Texas Historical Marker

Fourth-Sunday Singing

Commerce · Hunt County · placed 1968

Texas Music

Hear Duane tell it

Hunt County, Texas

Duane's take

Here's how the marker tells it, and I'm just along for the ride. Now, out in Hunt County, there's a tradition that's been holdin' on longer than most folks can remember — they call it the Fourth-Sunday Singing, and it goes back to 1885, maybe 1890, depending on who you ask. That right there ought to tell you something about a community: when the founding of a good thing is worth arguing over by a decade, people care about it.

This was a monthly music convention, started by the church that once stood about a half-mile east of where you're passing now. And the whole thing began with one man making a long trip to make some music. G.

J. Oslin came down from Arkansas and held a twenty-day music school right here. Twenty days.

That's not a weekend workshop — that's a commitment. Singers came in from a wide area, drawn by something as simple and powerful as the human voice in harmony. Now, in those early days, they didn't have instruments.

What they had was a tuning fork. Just a little metal fork, struck against a palm, humming out the pitch so every voice could find its place. Eventually the instruments came, but that tuning fork did the work first, and you've got to respect that kind of humble beginning.

The Fourth-Sunday Singing has kept going, month after month, fourth Sunday of each month, right on schedule. The present officers are J. G.

Murphy, serving as president, and Mrs. Ola Speight, holding down the secretary's chair. And here's a little wrinkle the marker throws in, almost as an aside — also in 1885, a village called Hoover's Gin was founded near here by a merchant named John T.

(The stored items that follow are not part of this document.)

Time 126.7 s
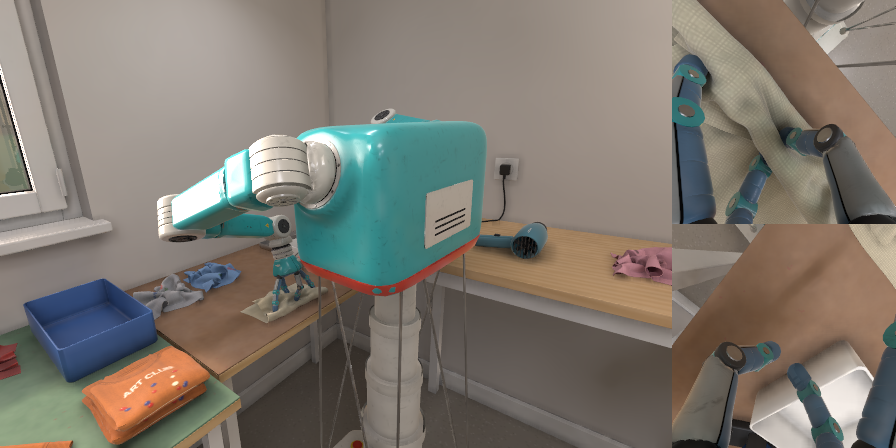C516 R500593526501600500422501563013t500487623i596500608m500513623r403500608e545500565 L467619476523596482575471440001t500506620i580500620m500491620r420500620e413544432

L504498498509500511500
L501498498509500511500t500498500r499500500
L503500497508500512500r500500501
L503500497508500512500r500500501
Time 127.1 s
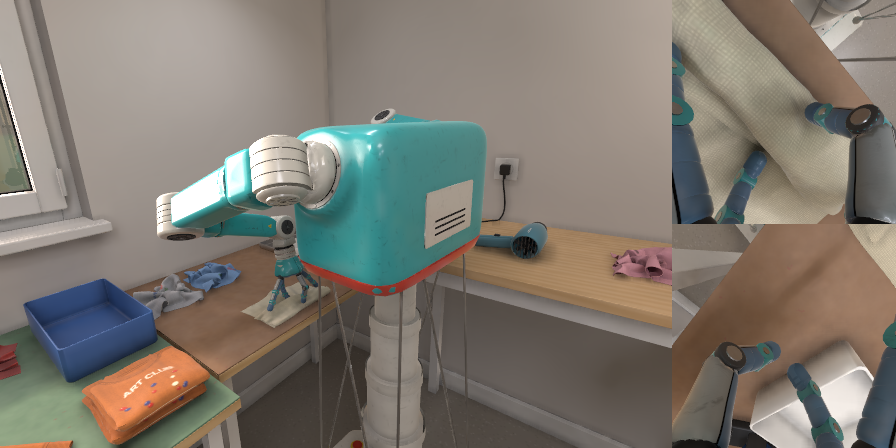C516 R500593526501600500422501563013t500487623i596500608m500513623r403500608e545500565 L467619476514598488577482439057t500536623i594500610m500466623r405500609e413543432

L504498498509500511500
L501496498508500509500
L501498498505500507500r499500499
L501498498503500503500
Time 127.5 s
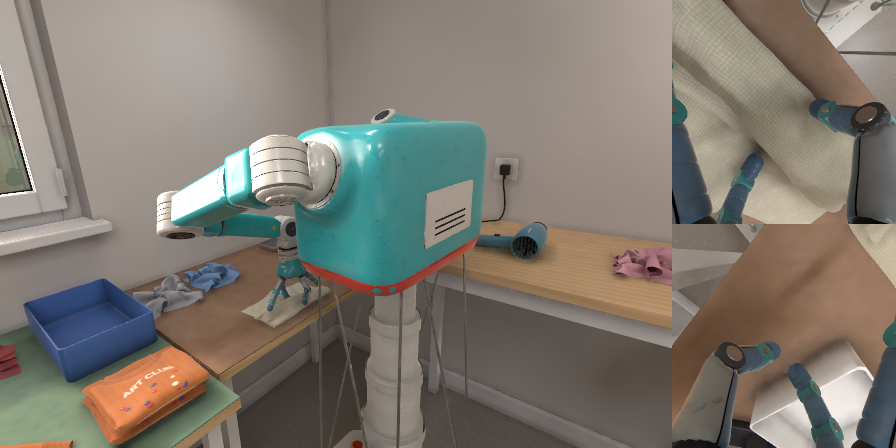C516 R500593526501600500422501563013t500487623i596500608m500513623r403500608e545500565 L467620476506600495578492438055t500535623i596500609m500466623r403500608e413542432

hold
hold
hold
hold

Hoover. Music and commerce, arriving in the same year, in the same corner of Hunt County. The singing, far as anyone can tell, outlasted the gin.

Some things just have better staying power.

What the marker says

(Held on fourth Sunday of each month) A monthly music "convention" founded in 1885 or 1890 by this church, at old location (1/2 mile east.) Began when G. J. Oslin of Arkansas held a 20-day music school here. Singers came from wide area; a tuning fork was used to give pitch until instruments were obtained. The present officers are J. G. Murphy, president, and Mrs. Ola Speight, secretary. Also in 1885, the village of "Hoover's Gin" was founded near here by John T. Hoover, merchant.